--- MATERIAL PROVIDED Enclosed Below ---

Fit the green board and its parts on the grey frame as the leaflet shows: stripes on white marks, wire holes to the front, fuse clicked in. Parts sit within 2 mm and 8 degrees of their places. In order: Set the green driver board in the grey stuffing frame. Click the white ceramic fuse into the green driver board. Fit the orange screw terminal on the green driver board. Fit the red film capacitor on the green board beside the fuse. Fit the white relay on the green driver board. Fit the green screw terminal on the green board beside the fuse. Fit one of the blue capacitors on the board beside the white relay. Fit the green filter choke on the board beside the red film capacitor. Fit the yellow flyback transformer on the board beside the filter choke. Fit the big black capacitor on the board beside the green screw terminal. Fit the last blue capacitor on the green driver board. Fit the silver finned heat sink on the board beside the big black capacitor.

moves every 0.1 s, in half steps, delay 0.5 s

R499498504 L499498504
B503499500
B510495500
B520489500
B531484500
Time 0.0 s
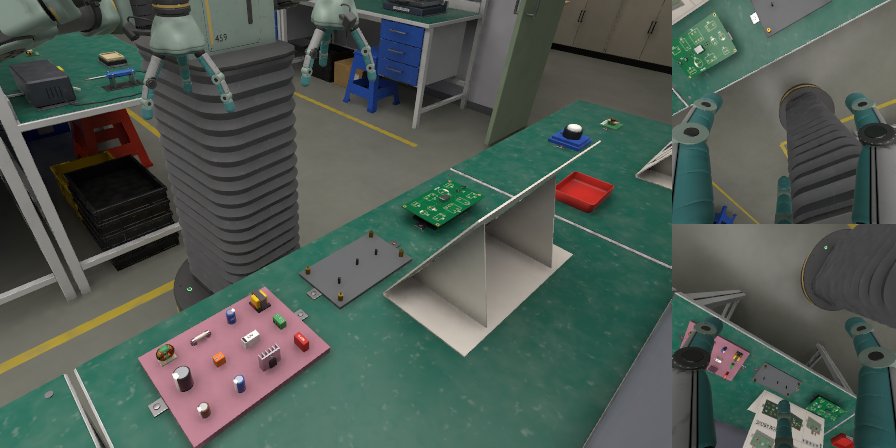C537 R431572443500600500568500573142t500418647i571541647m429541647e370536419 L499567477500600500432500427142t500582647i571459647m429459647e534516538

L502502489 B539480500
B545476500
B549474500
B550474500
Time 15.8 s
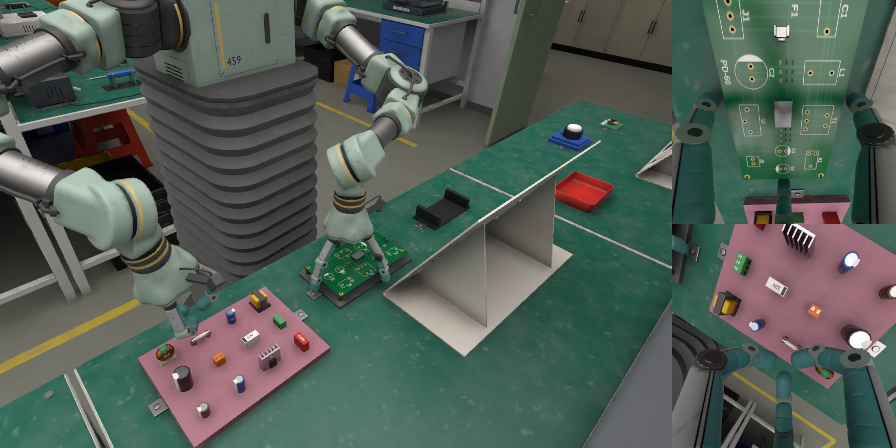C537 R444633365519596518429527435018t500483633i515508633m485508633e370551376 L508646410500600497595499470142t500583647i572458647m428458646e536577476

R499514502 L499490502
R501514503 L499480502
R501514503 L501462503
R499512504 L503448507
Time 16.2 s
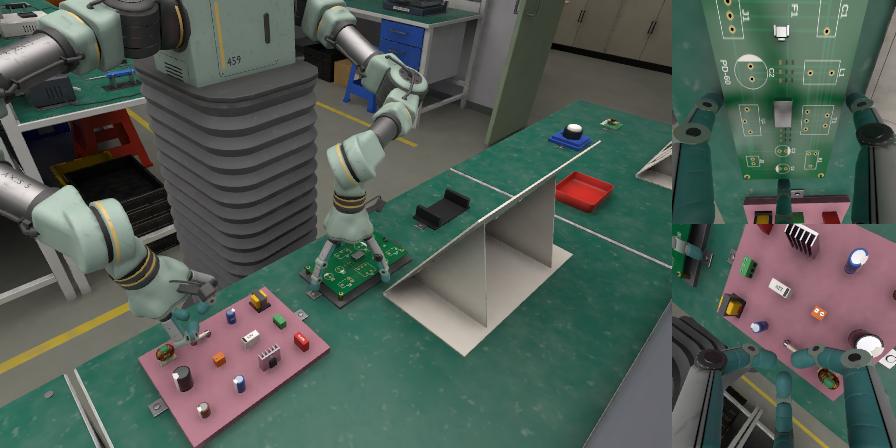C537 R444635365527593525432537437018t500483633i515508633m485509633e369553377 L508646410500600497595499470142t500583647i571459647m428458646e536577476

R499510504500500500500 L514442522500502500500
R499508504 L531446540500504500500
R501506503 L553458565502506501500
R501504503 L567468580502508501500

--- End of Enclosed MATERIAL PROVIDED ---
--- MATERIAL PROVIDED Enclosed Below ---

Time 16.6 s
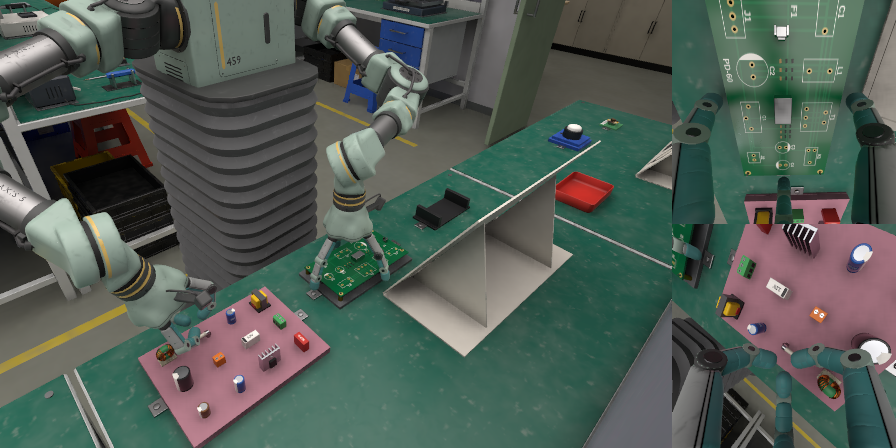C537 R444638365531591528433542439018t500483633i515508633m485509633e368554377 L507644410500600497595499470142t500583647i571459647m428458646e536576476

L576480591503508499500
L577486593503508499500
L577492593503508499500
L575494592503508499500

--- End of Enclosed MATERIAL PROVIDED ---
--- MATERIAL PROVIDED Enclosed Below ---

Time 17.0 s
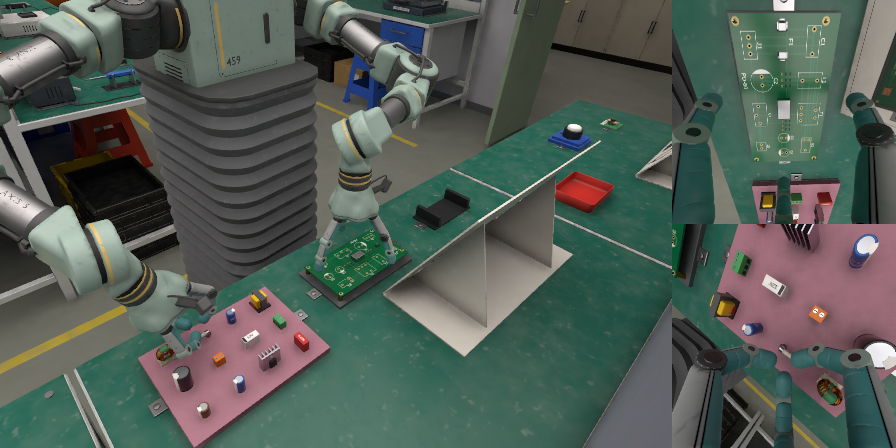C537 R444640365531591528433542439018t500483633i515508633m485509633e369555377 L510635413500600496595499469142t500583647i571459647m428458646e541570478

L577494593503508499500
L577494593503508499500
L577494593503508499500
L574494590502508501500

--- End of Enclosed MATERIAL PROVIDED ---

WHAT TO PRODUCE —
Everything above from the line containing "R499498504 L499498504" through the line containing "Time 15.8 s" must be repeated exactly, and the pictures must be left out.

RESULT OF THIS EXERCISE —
R499498504 L499498504
B503499500
B510495500
B520489500
B531484500
Time 0.0 s
C537 R431572443500600500568500573142t500418647i571541647m429541647e370536419 L499567477500600500432500427142t500582647i571459647m429459647e534516538

L502502489 B539480500
B545476500
B549474500
B550474500
Time 15.8 s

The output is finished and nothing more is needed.